My mum having to start our (admittedly old in the 70s) Renault 4 with a crank handle that went into a hole in the front grill.
Going to university and using a card in the pay phone to call home, and having a great night out on 5pounds.
My mum physically having to get money from her bank during the week or you would just have no cash (only cheques! No credit cards!) for the weekend.
My dads stereo system which took up a whole wall of our lounge.
Spending hours making mix tapes with songs recorded from the radio.
I'm 50 with teen kids. Honestly don't feel that old - but seemingly I am...

ThroughThickAndThin01 · 28/01/2021 06:48

The only phone in the house was static in the hallway. No privacy for calls. Time was limited if you were making a call due to cost, parents would tell you to end the call. I cannot envisage a life now without texts and WhatsApp, I was born too early. 😀

Aroundtheworldin80moves · 28/01/2021 07:03

I was trying to explain the concept of penny sweets to my DD yesterday... Going along to the news agent, them counting out your sweets into a little paper bag after you had selected them.

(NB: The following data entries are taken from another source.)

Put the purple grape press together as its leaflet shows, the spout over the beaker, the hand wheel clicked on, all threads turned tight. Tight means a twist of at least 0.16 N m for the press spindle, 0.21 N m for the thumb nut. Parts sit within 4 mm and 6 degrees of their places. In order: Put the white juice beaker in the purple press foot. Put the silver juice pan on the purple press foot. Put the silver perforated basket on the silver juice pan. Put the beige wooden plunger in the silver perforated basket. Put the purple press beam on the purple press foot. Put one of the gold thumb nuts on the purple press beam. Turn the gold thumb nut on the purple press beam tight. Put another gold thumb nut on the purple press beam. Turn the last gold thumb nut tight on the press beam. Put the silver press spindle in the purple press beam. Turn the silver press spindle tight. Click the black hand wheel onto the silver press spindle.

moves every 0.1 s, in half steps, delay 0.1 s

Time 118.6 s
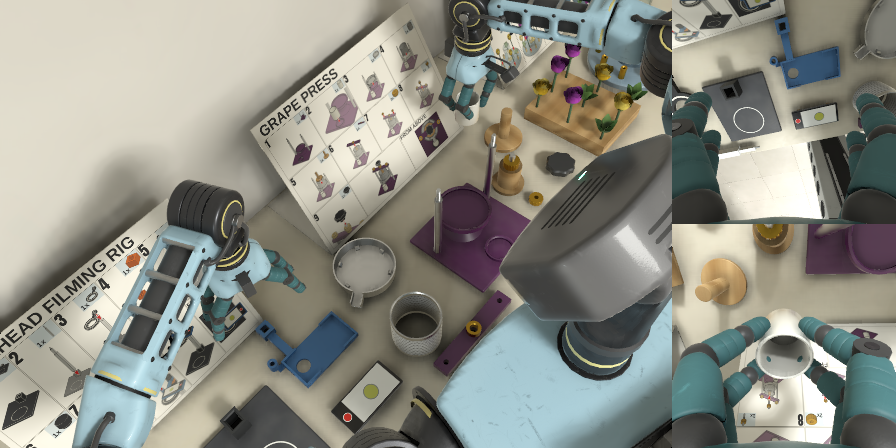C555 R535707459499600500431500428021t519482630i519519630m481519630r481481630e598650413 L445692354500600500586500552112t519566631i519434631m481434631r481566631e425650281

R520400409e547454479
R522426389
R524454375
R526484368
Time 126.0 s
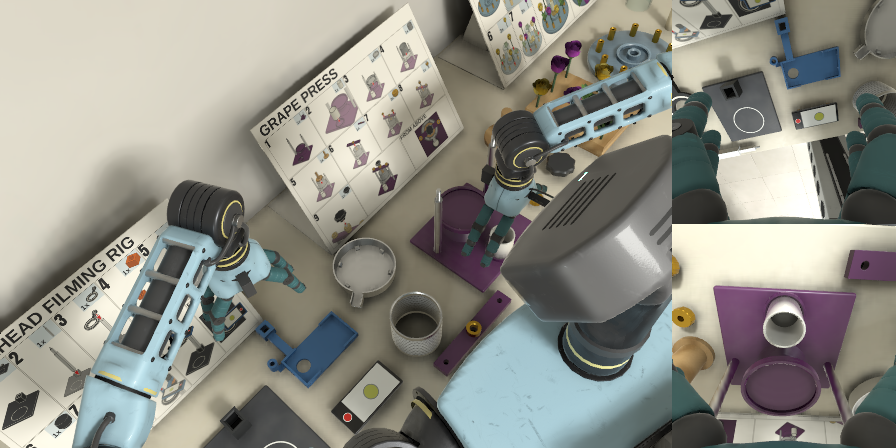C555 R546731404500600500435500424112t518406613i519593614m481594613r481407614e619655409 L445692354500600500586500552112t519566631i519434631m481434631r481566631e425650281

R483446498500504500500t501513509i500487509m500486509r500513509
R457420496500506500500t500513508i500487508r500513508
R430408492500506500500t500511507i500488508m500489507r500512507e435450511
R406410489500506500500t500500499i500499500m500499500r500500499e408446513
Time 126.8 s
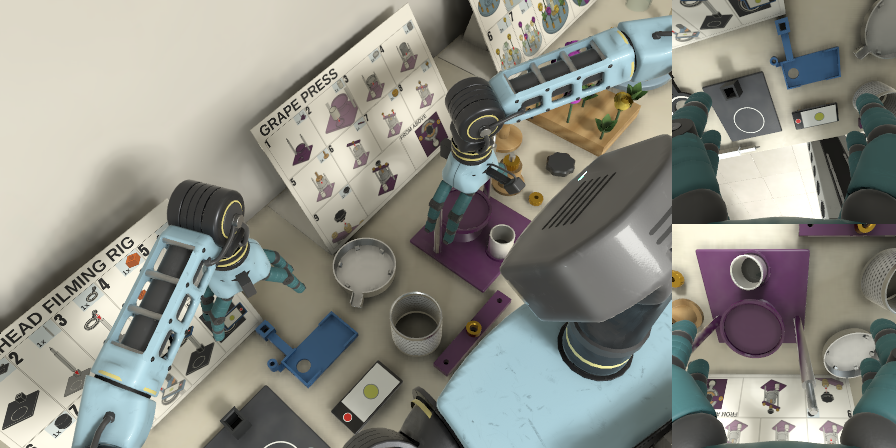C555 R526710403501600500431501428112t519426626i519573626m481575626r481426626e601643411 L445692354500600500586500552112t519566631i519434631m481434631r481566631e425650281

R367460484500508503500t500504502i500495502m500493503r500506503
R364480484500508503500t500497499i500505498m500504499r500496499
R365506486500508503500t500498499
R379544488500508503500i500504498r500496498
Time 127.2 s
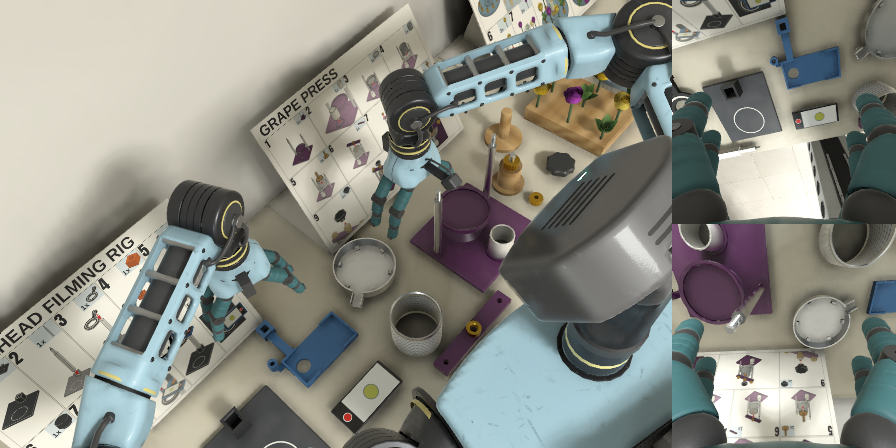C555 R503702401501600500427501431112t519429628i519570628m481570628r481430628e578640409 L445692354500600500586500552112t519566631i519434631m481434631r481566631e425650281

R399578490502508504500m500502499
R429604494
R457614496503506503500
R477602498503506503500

Actually costing a penny..
And all done by hand!

Lifeisbeautiful01 · 28/01/2021 07:16

All of the above but my eldest is at uni and it really struck me how life has changed when I started telling her about the one phone in each hall, the queue to use it and the notes we stuck to one another’s doors to say they’d had a call!

KatherineJaneway · 28/01/2021 07:21

Any personal calls had to be after 6pm as it was cheaper.

Remember being chastised over and over again on school as I didn't have neat handwriting, like it was something I could control. Thanks goodness I don't do that much anymore!

AllChange2021 · 28/01/2021 07:29

People smoking in the workplace! Someone at a desk near mine smoked and at the end of the day my clothes would smell of cigarette smoke.

PuddleglumtheMarshWiggle · 28/01/2021 07:34

I remember a lot of these. Log books for maths, crisps at 2p a bag.
Our first computer was a Sinclair ZX Spectrum which dad plugged into the TV. He told me that computers were the future and every job would need one. I didn't believe him.
Now my daughters can't believe it when I tell them that my first work computer had no mouse and no graphics. It was entirely menu driven. There was no internet and no email. If you wanted to send a message you wrote it on a memo slip and put it in the person's pigeonhole.

OccultGnuAsWell · 28/01/2021 07:35

Old money - I can still to this day calculate pounds shillings and pence and my inner voice occasionally chimes in in the supermarket "that's fifteen shillings for that little baguette and forty bob for half a dozen eggs".

My pocket money was thruppence a day to spend at the local sweet shop. Ages spend deliberating over the choices as you could get four sweets for a penny.